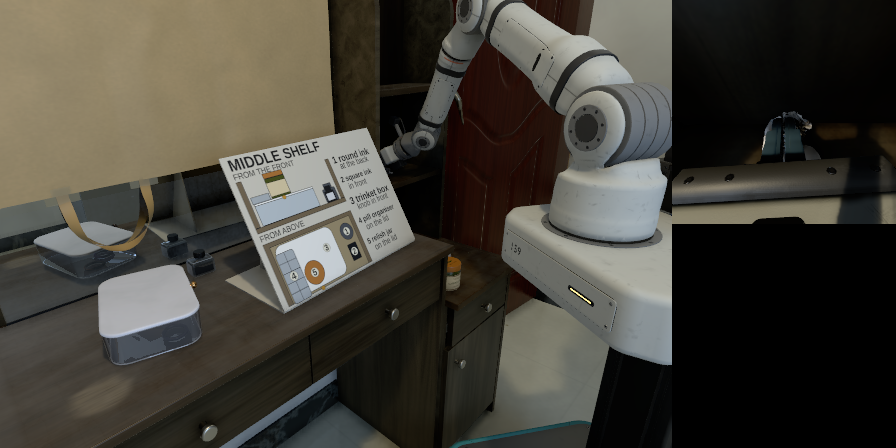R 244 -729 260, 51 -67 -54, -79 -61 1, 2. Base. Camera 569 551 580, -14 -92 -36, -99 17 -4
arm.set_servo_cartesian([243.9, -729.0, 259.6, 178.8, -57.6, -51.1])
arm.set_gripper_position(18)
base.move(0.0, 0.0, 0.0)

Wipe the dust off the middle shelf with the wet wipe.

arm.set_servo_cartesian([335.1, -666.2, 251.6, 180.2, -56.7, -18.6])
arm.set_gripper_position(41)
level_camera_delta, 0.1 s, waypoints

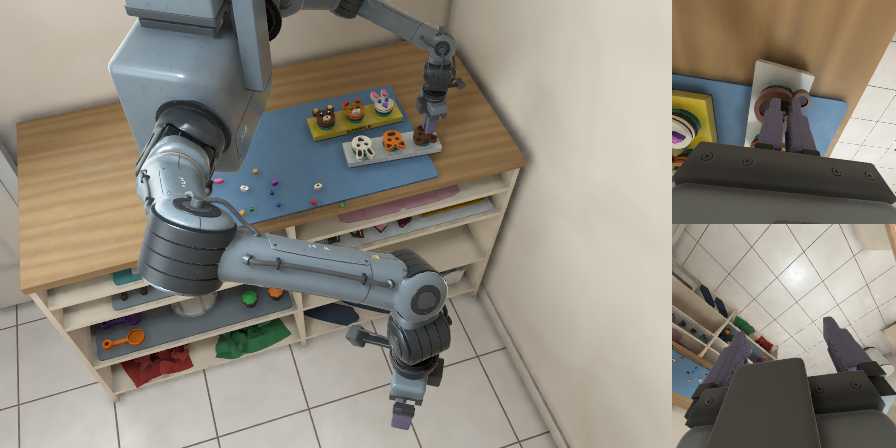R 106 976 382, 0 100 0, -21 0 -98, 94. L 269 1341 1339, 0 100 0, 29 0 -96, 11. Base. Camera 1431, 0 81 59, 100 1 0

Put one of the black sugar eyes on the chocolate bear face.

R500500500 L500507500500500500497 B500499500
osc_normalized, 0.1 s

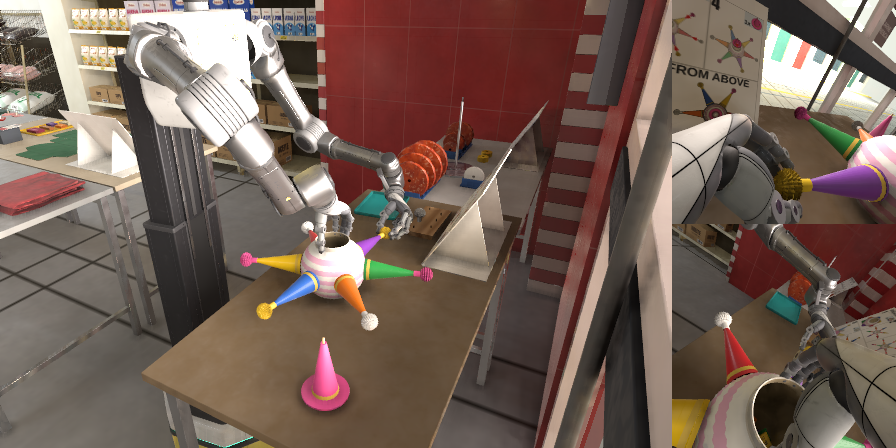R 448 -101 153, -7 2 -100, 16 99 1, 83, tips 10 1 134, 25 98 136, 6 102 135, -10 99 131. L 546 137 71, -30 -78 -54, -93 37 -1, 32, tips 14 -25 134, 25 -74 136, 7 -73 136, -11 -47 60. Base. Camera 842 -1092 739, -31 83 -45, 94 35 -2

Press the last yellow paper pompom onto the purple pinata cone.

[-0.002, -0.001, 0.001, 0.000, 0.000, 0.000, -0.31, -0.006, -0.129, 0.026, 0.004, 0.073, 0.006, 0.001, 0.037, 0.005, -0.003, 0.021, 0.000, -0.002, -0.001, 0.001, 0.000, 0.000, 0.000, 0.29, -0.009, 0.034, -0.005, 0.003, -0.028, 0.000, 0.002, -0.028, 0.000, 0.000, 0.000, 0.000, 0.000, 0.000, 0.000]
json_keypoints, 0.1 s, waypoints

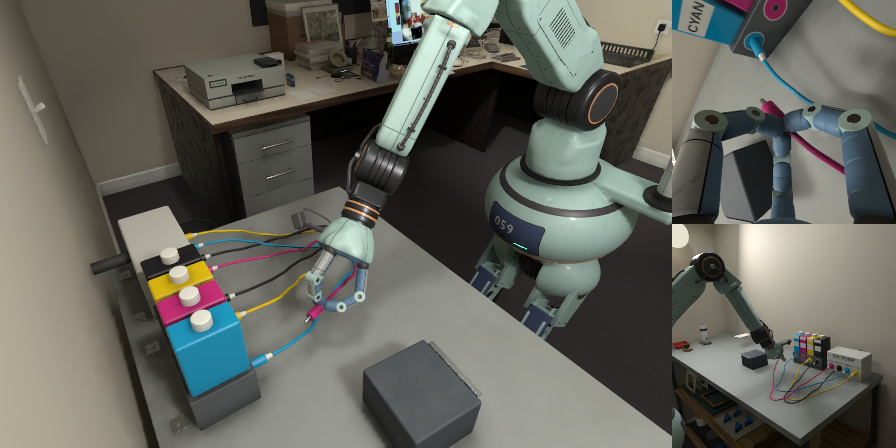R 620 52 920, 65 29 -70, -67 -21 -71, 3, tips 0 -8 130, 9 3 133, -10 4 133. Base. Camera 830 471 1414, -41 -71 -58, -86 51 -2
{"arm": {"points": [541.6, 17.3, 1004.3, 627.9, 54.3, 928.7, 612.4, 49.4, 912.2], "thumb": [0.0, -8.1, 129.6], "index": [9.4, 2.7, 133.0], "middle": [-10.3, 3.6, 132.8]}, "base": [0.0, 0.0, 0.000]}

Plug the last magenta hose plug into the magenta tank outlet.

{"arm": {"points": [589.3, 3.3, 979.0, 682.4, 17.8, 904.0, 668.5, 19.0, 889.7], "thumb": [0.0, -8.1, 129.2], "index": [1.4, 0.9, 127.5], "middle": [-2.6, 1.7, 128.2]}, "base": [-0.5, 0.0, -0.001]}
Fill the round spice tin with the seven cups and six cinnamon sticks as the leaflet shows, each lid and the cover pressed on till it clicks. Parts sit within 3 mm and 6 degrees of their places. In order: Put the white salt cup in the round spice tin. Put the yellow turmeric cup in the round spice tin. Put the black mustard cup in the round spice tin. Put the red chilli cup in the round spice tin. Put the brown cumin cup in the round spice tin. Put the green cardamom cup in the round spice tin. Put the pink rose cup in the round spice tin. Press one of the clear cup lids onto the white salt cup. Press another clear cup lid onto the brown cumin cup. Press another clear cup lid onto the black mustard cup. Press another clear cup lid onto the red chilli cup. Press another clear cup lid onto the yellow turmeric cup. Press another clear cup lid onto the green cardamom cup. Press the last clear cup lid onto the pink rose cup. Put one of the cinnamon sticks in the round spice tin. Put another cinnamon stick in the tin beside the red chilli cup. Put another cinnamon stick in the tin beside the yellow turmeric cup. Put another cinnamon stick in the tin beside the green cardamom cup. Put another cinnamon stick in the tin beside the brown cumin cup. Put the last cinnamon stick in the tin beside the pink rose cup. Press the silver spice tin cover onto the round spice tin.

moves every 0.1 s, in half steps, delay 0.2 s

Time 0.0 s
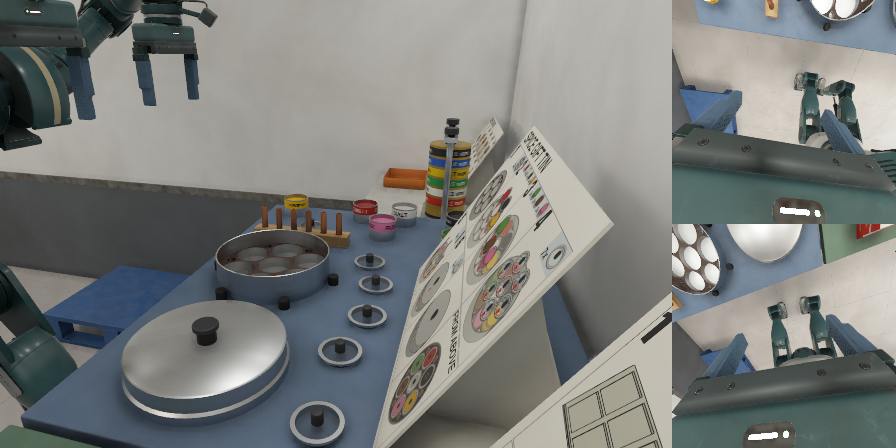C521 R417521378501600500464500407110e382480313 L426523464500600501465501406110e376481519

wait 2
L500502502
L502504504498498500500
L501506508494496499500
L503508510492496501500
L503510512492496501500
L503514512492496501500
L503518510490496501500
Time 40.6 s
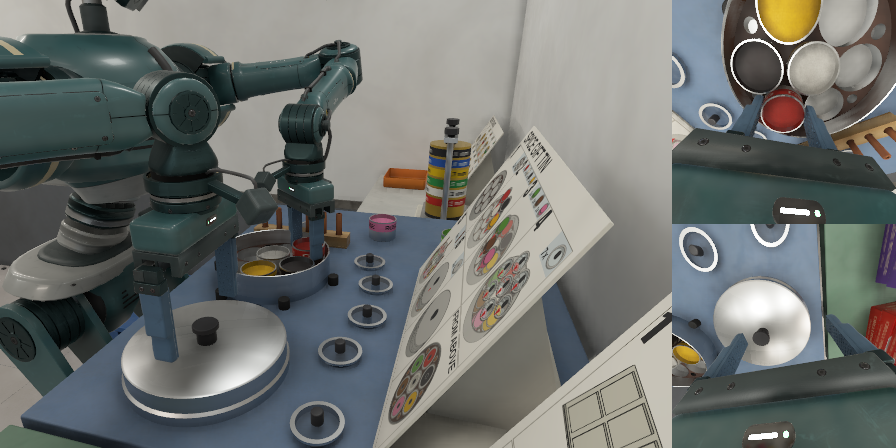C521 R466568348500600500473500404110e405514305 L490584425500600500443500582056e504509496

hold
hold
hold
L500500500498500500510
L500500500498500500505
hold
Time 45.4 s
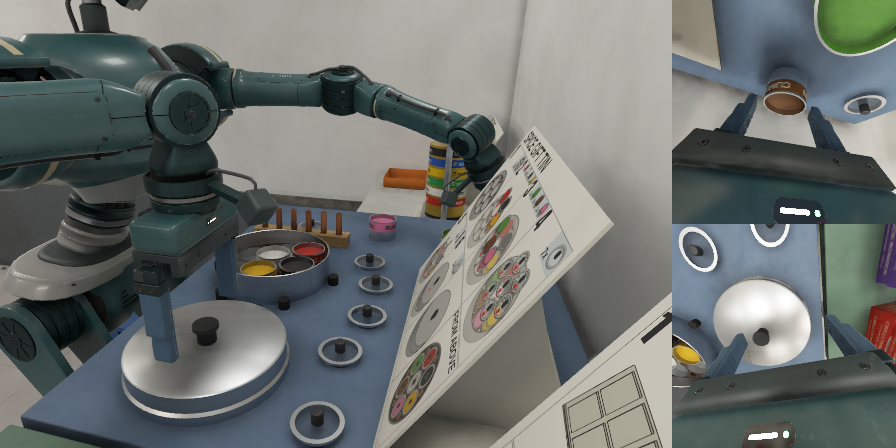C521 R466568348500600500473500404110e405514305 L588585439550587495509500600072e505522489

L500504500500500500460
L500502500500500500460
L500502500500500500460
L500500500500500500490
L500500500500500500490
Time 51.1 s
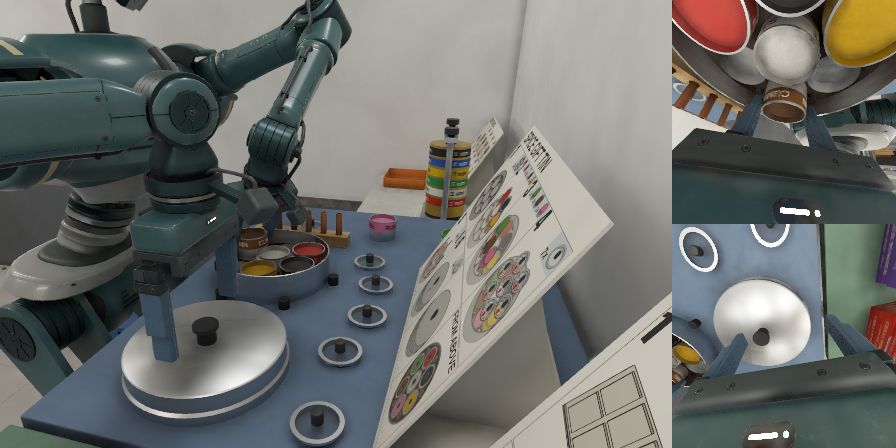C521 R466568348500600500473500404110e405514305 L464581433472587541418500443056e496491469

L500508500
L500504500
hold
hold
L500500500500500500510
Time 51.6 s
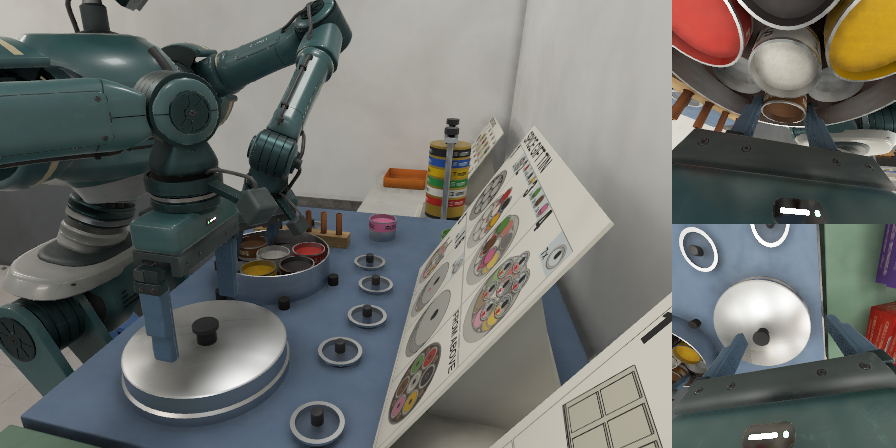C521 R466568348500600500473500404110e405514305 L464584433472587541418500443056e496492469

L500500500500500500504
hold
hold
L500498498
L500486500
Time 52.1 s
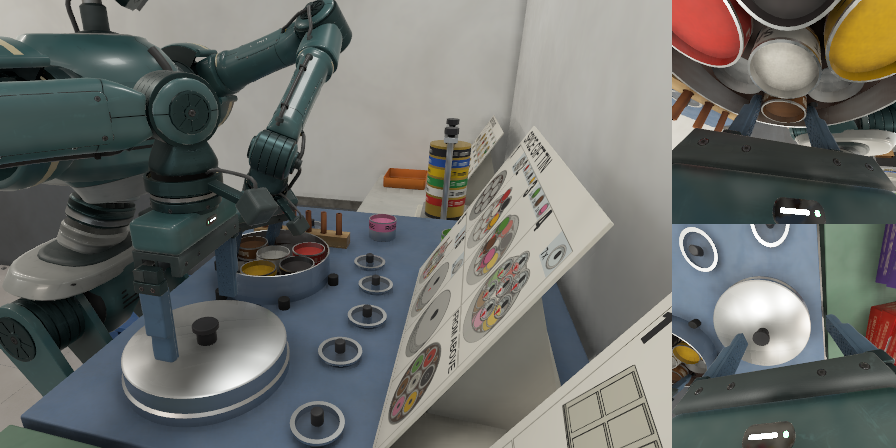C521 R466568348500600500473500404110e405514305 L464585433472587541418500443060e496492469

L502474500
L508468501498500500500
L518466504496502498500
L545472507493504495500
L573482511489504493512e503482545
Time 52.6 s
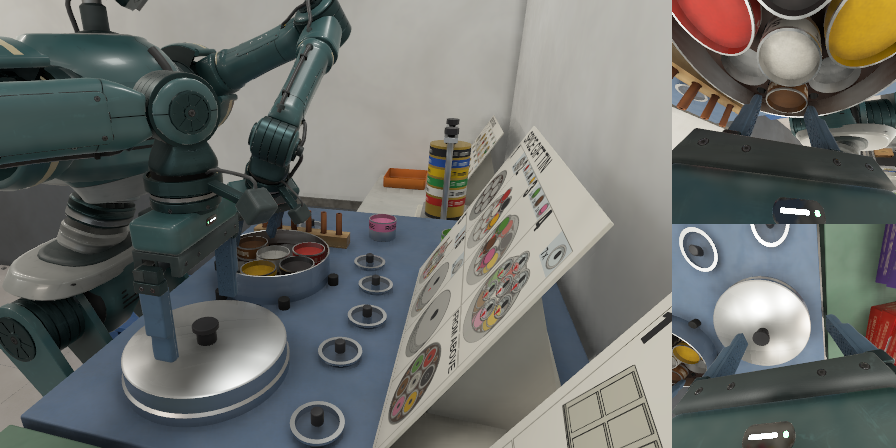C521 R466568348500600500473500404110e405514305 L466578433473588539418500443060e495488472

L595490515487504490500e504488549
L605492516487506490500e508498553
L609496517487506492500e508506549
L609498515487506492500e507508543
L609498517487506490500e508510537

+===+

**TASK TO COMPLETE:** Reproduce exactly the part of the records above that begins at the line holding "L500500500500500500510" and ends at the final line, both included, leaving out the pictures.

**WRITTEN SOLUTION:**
L500500500500500500510
Time 51.6 s
C521 R466568348500600500473500404110e405514305 L464584433472587541418500443056e496492469

L500500500500500500504
hold
hold
L500498498
L500486500
Time 52.1 s
C521 R466568348500600500473500404110e405514305 L464585433472587541418500443060e496492469

L502474500
L508468501498500500500
L518466504496502498500
L545472507493504495500
L573482511489504493512e503482545
Time 52.6 s
C521 R466568348500600500473500404110e405514305 L466578433473588539418500443060e495488472

L595490515487504490500e504488549
L605492516487506490500e508498553
L609496517487506492500e508506549
L609498515487506492500e507508543
L609498517487506490500e508510537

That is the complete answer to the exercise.